First we'll need the following function. It returns the smallest value $x$ between $lo$ and $hi$ such that $f(x) \ge v$.
# Return the smallest value x between lo and hi such that f(x) >= v
def continuous_bisect_fun_left(f, v, lo, hi):
val_range = [lo, hi]
k = 0.5 * sum(val_range)
for i in range(32):
val_range[int(f(k) > v)] = k
next_k = 0.5 * sum(val_range)
if next_k == k:
break
k = next_k
return k
The following function takes a list of component distributions and a list of probabilities, and returns the a function which is the cdf of the mixture.
# Return the function that is the cdf of the mixture distribution
def get_mixture_cdf(component_distributions, ps):
return lambda x: sum(component_dist.cdf(x) * p for component_dist, p in zip(component_distributions, ps))
The following function puts these together to compute the $p$th quantile of the mixture.

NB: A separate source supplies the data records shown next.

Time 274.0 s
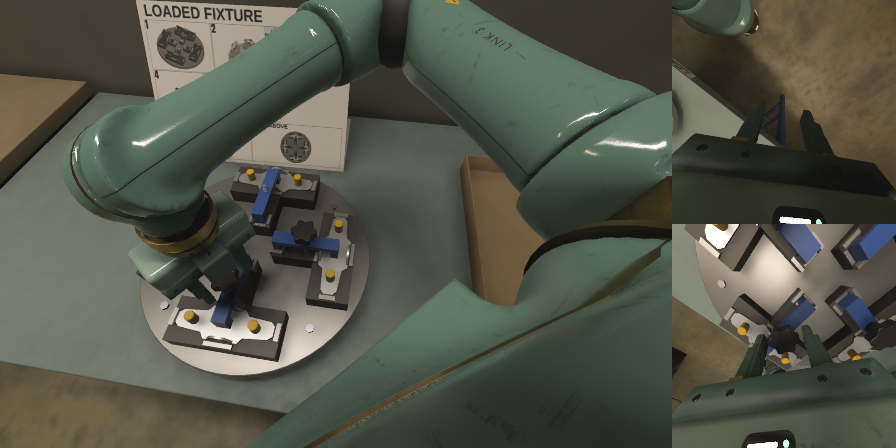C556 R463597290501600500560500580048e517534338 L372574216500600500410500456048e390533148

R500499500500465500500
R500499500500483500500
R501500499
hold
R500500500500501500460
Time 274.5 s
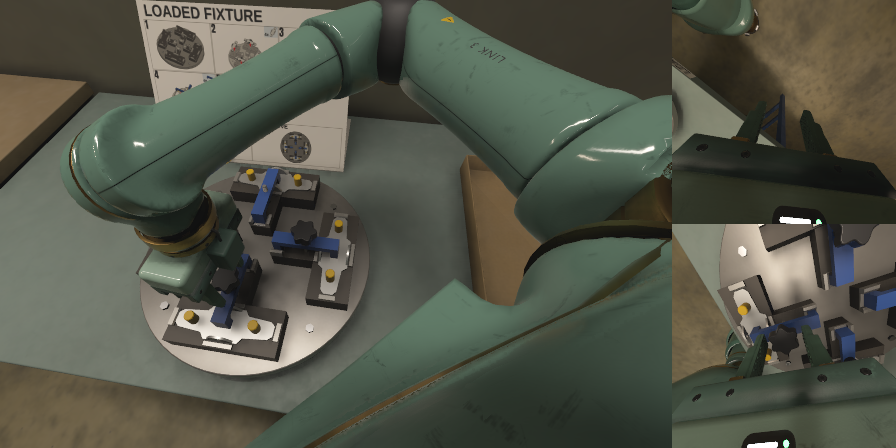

# Return the pth quantile of the mixture distribution given by the component distributions and their probabilities
def mixture_quantile(p, component_distributions, ps):
mixture_cdf = get_mixture_cdf(component_distributions, ps)
# We can probably be a bit smarter about how we pick the limits
lo = np.min([dist.ppf(p) for dist in component_distributions])
hi = np.max([dist.ppf(p) for dist in component_distributions])
return continuous_bisect_fun_left(mixture_cdf, p, lo, hi)
Let's test it by finding the 75th percentile of the mixture of a normal and exponential distribution described above.
# The two component distributions: a normal and an exponential distribution
component_dists = [stats.norm(), stats.expon()]
# Chosen by fair coin flip
ps = [0.5, 0.5]
# We want the 75th percentile of the mixture
p = 0.75
quantile = mixture_quantile(p, component_dists, ps)
print("Computed quantile for p = 0.75: {}".format(quantile))
Now let's calculate the same thing by sampling.
N = 200000
# Determine how many of our samples are from the normal distribution,
# and how many from the exponential distribution, based on a fair coin flip
num_normal = np.random.binomial(N, 0.5)
num_exponential = N - num_normal
# Gather our normal and exponential samples
normal_samples = np.random.normal(size=num_normal)
expon_samples = np.random.exponential(size=num_exponential)
# Pool the samples
samples = np.hstack((normal_samples, expon_samples))
sample_quantile = np.percentile(samples, p*100)
print("Quantile from sample for p = 0.75: {}".format(sample_quantile))
Voila.
You can do the same thing if you have a mixture of discrete distributions by using the python built-in function bisect.bisect_left (in place of my continuous_bisect_fun_left function) on a lazily evaluated array (using the la module) of the mixture CDF values.